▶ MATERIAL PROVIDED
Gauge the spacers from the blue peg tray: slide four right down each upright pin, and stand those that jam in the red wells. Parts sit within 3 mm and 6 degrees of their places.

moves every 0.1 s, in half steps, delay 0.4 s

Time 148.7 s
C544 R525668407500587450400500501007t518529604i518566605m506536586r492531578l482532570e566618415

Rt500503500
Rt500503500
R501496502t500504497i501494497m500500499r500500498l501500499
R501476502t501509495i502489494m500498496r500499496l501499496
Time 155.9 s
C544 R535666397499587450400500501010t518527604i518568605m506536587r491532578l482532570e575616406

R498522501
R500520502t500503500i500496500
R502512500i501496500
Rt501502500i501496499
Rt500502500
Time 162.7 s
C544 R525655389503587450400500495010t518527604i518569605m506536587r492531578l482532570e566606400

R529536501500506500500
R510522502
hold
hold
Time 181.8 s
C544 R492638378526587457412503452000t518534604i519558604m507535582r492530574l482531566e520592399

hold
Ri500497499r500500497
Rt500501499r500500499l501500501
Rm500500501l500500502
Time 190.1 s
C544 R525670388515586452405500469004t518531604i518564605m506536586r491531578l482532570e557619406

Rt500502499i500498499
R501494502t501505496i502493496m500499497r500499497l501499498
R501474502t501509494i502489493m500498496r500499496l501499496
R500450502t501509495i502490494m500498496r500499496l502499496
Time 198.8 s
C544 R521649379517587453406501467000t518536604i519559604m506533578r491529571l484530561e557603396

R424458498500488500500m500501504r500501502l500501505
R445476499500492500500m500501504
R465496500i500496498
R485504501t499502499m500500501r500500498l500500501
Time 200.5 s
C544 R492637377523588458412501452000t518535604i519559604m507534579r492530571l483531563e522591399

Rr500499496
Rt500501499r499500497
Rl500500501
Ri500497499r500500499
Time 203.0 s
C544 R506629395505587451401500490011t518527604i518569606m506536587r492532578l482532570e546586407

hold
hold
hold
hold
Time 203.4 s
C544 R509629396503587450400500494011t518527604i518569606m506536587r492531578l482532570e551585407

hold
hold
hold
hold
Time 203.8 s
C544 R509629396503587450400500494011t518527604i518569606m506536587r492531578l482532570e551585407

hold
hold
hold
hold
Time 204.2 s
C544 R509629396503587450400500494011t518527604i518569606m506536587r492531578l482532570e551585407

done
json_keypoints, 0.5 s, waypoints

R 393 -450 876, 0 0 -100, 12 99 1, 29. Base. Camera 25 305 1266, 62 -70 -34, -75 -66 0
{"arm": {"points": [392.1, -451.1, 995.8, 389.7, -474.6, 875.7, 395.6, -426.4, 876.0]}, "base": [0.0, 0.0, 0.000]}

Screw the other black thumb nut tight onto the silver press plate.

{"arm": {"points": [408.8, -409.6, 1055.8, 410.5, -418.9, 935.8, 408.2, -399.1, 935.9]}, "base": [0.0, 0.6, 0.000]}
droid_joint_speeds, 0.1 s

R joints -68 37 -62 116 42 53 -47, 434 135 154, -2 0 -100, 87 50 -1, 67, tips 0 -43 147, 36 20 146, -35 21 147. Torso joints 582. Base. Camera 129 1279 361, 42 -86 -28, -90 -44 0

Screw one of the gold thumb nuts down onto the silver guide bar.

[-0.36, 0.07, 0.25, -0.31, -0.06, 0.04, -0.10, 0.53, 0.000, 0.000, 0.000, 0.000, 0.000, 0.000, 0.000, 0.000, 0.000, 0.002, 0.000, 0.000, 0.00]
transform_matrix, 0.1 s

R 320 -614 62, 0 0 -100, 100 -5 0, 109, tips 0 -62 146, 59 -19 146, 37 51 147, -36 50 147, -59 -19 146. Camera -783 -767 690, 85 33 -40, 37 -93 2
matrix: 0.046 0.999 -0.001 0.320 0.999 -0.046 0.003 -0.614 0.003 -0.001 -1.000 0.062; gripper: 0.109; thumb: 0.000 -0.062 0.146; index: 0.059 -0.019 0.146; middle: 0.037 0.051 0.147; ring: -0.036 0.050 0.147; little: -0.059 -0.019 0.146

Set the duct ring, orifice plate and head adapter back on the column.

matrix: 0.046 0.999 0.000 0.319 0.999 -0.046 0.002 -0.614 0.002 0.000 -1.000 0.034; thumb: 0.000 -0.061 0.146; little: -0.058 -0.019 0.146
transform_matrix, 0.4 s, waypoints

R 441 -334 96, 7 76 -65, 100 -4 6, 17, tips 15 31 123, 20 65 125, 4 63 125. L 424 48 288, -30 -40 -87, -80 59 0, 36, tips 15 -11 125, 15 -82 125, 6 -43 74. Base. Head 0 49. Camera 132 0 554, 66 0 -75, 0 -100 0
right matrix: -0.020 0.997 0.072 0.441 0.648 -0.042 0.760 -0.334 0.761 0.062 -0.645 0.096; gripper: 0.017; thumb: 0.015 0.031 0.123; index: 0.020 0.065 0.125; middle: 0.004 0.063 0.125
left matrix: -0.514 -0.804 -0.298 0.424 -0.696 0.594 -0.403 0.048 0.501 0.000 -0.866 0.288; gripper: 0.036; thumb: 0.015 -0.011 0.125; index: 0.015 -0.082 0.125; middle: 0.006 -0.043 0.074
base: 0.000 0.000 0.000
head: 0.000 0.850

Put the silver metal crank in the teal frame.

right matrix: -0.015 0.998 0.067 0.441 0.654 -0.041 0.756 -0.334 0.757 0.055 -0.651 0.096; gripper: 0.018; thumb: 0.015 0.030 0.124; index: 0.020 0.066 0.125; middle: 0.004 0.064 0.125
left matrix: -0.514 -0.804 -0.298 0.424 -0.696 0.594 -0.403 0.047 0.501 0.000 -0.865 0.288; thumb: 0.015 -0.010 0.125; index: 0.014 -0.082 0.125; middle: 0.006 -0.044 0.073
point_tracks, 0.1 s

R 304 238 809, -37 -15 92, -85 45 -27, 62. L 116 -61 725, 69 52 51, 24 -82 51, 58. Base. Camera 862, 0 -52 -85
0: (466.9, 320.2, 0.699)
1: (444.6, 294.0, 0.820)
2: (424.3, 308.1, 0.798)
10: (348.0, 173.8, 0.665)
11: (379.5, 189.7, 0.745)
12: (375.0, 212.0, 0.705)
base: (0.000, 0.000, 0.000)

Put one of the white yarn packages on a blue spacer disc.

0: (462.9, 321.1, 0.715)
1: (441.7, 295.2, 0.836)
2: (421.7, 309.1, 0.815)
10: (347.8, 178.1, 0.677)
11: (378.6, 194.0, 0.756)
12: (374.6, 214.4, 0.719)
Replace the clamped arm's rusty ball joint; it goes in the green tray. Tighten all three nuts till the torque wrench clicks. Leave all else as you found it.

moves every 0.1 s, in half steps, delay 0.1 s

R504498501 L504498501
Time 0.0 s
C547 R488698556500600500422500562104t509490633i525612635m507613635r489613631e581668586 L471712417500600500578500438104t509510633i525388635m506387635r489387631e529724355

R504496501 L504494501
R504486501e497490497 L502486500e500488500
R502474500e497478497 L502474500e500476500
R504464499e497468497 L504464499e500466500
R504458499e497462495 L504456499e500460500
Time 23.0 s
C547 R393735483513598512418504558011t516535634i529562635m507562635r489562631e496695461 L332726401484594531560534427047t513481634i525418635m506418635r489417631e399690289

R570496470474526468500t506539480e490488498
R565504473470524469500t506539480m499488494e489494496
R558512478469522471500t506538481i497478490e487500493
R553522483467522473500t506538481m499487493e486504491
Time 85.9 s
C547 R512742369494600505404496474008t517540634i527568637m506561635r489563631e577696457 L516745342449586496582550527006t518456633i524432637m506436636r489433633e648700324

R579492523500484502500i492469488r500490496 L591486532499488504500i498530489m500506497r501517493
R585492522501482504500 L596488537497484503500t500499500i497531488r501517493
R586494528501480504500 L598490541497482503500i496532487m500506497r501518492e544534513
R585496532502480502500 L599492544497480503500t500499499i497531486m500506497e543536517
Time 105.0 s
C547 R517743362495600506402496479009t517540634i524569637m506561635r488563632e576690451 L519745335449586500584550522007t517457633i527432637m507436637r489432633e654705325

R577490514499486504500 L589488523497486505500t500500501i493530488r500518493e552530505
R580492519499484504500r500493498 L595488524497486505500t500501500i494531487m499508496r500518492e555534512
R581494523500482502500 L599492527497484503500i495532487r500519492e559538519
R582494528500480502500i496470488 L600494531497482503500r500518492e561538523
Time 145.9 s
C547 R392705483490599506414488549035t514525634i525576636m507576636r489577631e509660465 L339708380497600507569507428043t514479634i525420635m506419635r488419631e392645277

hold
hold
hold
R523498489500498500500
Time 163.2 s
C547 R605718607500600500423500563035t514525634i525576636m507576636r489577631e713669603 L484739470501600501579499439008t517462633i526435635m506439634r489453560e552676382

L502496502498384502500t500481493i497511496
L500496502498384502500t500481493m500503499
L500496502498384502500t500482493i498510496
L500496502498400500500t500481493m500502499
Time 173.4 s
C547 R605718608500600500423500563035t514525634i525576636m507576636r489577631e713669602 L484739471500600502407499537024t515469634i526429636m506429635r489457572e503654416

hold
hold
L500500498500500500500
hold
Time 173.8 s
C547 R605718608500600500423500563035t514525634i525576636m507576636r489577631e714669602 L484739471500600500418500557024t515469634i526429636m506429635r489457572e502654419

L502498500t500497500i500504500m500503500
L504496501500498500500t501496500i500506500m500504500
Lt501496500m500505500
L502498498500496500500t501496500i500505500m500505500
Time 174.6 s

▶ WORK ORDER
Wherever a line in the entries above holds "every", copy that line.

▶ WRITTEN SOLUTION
moves every 0.1 s, in half steps, delay 0.4 s
moves every 0.1 s, in half steps, delay 0.1 s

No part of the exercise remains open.